Though McGuirk Arena was just halfway filled when Central Michigan University's women's basketball team battled Vanderbilt University Nov. 14, there was no lack of noise and school spirit.

Cheering on the team from beginning to end was the 6th Man Band, CMU basketball's pep band, members stayed on their feet and filled the partially-vacant arena with fight songs and cheering.

The pep band has grown in recent years both in size and involvement, comprising about 70 members on its official roster and an average of 20-to-35 members playing at each game. Its goal is to bring excitement to CMU basketball games and to support the team, no matter the score or the size of the crowd. 

The group's name refers to acting as the "sixth teammate" on the court.

Livonia senior Brendan Wilk serves as the current student director of the 6th Man Band, in addition to acting as the drum major of the CMU Marching Band.

“Our focus is just bringing the energy to McGuirk Arena,” Wilk said. “When the team is fired up from us, sometimes they play better. The work is all on them, but I like to think having that better vibe, getting the electricity really going, has a more positive impact on everybody in the arena.

“Even when we have less people, there still are attendees, so you have to perform as if you’re performing for as many people as McGuirk holds."

Even when students aren't there to support the basketball teams, the 6th Man Band still “brings the hype,” said Owosso sophomore Kyle Wendling, now in his second year with the pep band.

“A lot of people don’t really go to women’s basketball games, especially during the week,” Wendling said. “It’s disappointing, but we still bring the hype.
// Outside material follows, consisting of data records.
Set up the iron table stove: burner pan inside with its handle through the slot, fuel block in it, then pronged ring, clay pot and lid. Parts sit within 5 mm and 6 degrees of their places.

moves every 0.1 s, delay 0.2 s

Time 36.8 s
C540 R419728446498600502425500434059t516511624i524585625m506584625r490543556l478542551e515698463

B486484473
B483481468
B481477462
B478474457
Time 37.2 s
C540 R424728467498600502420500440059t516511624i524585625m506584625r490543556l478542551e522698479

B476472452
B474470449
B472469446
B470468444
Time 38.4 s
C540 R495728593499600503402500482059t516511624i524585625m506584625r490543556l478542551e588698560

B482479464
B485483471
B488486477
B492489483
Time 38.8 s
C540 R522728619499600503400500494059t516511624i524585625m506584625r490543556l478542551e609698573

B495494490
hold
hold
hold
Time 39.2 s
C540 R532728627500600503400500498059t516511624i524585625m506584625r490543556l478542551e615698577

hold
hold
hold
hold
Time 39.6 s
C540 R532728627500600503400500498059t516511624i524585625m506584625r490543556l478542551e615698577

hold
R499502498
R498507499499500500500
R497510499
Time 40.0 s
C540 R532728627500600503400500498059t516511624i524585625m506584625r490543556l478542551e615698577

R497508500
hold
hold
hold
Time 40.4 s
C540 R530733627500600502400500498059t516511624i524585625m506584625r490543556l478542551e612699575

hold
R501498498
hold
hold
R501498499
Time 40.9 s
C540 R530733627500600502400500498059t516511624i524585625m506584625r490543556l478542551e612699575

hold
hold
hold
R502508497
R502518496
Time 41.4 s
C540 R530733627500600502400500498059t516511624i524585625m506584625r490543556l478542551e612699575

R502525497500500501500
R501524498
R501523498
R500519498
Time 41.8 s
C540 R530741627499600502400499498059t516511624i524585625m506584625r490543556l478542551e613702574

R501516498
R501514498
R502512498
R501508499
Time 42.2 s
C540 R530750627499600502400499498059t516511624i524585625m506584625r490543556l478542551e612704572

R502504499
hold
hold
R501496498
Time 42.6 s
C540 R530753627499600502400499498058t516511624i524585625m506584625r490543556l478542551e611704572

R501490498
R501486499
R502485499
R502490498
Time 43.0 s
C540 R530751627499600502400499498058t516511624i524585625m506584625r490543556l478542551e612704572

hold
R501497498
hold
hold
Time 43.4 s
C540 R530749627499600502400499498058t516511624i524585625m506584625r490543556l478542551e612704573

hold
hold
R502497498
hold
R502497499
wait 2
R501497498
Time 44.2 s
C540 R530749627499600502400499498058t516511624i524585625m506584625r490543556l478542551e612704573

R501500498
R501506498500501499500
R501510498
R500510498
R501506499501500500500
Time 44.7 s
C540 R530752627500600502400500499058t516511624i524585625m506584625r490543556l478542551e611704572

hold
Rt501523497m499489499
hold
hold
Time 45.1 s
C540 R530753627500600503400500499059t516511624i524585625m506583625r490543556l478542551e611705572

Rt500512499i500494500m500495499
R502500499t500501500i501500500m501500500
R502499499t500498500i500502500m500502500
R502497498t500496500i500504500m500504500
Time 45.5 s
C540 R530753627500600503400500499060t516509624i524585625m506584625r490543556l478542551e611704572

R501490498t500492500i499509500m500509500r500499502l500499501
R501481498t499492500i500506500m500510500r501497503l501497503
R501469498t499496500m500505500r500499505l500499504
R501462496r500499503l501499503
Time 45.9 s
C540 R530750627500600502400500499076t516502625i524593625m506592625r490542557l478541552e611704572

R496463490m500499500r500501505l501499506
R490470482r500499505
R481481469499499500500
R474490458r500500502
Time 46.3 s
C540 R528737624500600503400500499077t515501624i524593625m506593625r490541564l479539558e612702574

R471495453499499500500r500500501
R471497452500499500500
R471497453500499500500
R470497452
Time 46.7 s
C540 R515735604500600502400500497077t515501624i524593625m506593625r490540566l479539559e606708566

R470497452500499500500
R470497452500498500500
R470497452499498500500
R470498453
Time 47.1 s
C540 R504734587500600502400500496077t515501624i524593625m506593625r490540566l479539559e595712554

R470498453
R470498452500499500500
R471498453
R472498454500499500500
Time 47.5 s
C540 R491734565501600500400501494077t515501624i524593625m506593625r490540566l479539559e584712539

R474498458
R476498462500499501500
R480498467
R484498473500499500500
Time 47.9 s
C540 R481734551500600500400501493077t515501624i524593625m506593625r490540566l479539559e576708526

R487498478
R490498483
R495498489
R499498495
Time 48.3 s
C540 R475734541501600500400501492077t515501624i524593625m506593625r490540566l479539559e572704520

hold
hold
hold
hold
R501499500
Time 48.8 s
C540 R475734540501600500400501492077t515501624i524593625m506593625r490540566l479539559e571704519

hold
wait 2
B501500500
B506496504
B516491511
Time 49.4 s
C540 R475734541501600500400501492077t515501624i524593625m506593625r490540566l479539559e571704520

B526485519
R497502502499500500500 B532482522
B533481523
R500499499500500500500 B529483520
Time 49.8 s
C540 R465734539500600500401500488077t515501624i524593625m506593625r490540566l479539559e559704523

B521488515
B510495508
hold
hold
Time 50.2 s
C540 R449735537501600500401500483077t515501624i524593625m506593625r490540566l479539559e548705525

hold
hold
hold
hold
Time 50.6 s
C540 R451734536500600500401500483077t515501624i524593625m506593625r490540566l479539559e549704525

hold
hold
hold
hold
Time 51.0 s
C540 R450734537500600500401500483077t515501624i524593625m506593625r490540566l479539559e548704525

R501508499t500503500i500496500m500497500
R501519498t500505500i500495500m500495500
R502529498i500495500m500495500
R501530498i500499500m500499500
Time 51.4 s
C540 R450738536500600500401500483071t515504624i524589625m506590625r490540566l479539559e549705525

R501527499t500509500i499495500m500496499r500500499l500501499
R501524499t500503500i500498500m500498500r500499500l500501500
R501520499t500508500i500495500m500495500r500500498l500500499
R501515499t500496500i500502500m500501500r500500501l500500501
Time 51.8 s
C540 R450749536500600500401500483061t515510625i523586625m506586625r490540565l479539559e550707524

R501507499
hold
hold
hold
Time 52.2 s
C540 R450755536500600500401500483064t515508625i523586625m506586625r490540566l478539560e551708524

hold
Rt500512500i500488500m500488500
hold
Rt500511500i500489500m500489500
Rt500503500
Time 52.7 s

The energy is always 100 percent from us, no matter if it’s men’s or women’s basketball.”

The band’s presence in the game goes further than just playing music. Wilk said the band enjoys messing with opposing teams through cheers. 

The band will usually count down with the shot clock during the game, and sometimes for the opposing team, they will start their countdown early to throw them off. 

“There was a women’s game (a few weeks ago) where we got (the other team) five times," Wilk said. "They get flustered because we’re counting down three when they actually have like six more seconds, and then they’ll just shoot the ball up and air ball it. It’s hilarious, it cracks me and the band up. That’s a legal way we actually affect the game, but it’s all in good spirit.”

The enthusiastic presence of the 6th Man Band is well-known in the CMU athletic community. CMU wrestling head coach Tom Borrelli showed up to a band rehearsal recently to show his respect and to ask if the wrestling team could have a pep band of its own. 

Members of the pep band appeared at the CMU wrestling meet against Michigan State University on Nov. 17, at Borrelli’s request, to encourage more energy at meets. Wilk said the band hopes to perform at more wrestling matches in the future. 

Women's basketball head coach Sue Guevara said the band's name is appropriate, as the enthusiasm, creativity and energy they bring to games is a huge component to the team's success. 

The basketball teams and the band interact with each other regularly off court. Before the beginning of each basketball season, the two groups will often hold a pizza party to promote interaction and communication, which shows when the band and team play off of each other on the court.

"(6th Man Band is) very invested in (the women's) program and the men's program," Guevara said. "The band is always very into it, because they know our players."

The Nov. 14 game against Vanderbilt ended with a 91-75 victory for CMU, which Guevara is  happy to attribute to the spirit that came from the 6th Man Band. 

"I think our band contributes to every victory," Guevara said. "When (players) get running, and they can feel the energy there and they can hear everybody, you can feel that."